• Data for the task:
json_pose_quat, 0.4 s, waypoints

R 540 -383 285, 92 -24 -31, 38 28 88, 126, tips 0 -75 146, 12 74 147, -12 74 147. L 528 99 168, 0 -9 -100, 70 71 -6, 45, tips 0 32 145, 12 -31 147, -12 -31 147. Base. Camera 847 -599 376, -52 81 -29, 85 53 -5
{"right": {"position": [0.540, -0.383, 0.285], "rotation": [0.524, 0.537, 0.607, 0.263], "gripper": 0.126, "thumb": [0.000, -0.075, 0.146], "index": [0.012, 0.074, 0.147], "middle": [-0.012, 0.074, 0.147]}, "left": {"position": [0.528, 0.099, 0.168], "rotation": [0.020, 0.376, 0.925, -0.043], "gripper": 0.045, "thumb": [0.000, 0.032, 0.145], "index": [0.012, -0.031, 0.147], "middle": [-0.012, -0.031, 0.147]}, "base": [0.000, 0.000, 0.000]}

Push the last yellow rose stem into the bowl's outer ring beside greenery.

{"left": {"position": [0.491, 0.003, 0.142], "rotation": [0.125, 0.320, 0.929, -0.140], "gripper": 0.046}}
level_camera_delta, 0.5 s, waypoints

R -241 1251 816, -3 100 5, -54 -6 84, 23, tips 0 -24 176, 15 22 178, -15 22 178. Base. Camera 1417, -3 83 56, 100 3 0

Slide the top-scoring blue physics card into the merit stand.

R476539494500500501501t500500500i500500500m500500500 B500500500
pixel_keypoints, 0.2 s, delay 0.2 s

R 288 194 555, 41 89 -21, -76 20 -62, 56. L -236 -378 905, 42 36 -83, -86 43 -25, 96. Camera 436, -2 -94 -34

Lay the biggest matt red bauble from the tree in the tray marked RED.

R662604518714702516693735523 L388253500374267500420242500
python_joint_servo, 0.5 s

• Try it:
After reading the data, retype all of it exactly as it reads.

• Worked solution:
json_pose_quat, 0.4 s, waypoints

R 540 -383 285, 92 -24 -31, 38 28 88, 126, tips 0 -75 146, 12 74 147, -12 74 147. L 528 99 168, 0 -9 -100, 70 71 -6, 45, tips 0 32 145, 12 -31 147, -12 -31 147. Base. Camera 847 -599 376, -52 81 -29, 85 53 -5
{"right": {"position": [0.540, -0.383, 0.285], "rotation": [0.524, 0.537, 0.607, 0.263], "gripper": 0.126, "thumb": [0.000, -0.075, 0.146], "index": [0.012, 0.074, 0.147], "middle": [-0.012, 0.074, 0.147]}, "left": {"position": [0.528, 0.099, 0.168], "rotation": [0.020, 0.376, 0.925, -0.043], "gripper": 0.045, "thumb": [0.000, 0.032, 0.145], "index": [0.012, -0.031, 0.147], "middle": [-0.012, -0.031, 0.147]}, "base": [0.000, 0.000, 0.000]}

Push the last yellow rose stem into the bowl's outer ring beside greenery.

{"left": {"position": [0.491, 0.003, 0.142], "rotation": [0.125, 0.320, 0.929, -0.140], "gripper": 0.046}}
level_camera_delta, 0.5 s, waypoints

R -241 1251 816, -3 100 5, -54 -6 84, 23, tips 0 -24 176, 15 22 178, -15 22 178. Base. Camera 1417, -3 83 56, 100 3 0

Slide the top-scoring blue physics card into the merit stand.

R476539494500500501501t500500500i500500500m500500500 B500500500
pixel_keypoints, 0.2 s, delay 0.2 s

R 288 194 555, 41 89 -21, -76 20 -62, 56. L -236 -378 905, 42 36 -83, -86 43 -25, 96. Camera 436, -2 -94 -34

Lay the biggest matt red bauble from the tree in the tray marked RED.

R662604518714702516693735523 L388253500374267500420242500
python_joint_servo, 0.5 s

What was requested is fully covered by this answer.